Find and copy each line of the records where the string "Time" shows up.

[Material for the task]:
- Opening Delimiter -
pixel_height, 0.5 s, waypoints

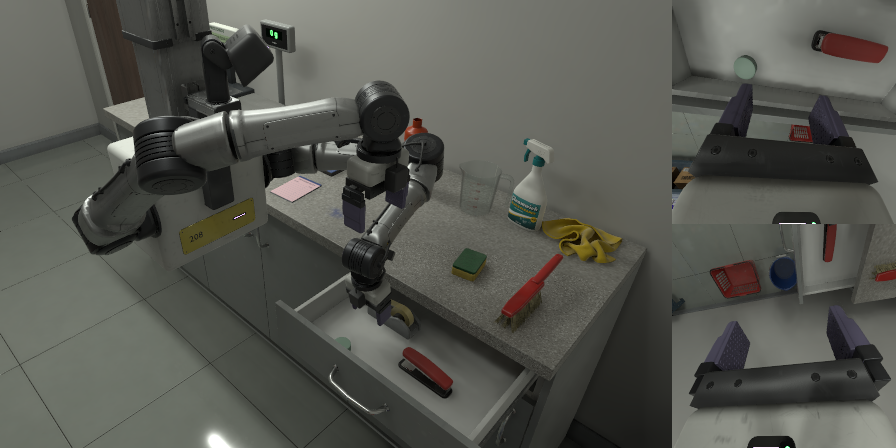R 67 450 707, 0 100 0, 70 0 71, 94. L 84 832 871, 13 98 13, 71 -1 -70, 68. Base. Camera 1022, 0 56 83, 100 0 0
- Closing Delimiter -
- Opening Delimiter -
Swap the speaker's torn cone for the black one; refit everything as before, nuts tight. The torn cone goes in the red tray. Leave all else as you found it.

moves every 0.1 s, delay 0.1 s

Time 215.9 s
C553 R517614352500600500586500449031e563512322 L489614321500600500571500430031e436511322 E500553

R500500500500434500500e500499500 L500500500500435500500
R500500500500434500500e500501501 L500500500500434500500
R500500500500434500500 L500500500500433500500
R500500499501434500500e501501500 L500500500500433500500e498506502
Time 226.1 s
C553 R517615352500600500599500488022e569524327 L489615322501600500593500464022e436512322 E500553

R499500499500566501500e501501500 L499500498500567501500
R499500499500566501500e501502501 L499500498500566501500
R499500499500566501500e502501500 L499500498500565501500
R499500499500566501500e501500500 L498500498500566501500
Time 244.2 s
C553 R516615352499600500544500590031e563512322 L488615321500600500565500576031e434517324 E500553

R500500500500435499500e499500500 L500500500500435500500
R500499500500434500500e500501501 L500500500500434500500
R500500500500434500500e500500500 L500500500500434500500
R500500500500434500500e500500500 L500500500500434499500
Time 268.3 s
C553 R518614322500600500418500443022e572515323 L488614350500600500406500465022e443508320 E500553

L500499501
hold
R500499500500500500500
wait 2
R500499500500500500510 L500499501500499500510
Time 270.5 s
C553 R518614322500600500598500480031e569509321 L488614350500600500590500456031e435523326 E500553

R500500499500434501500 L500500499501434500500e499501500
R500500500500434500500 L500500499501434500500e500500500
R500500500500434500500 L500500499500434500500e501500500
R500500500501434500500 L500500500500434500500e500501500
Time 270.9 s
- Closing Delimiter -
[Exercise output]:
Time 215.9 s
Time 226.1 s
Time 244.2 s
Time 268.3 s
Time 270.5 s
Time 270.9 s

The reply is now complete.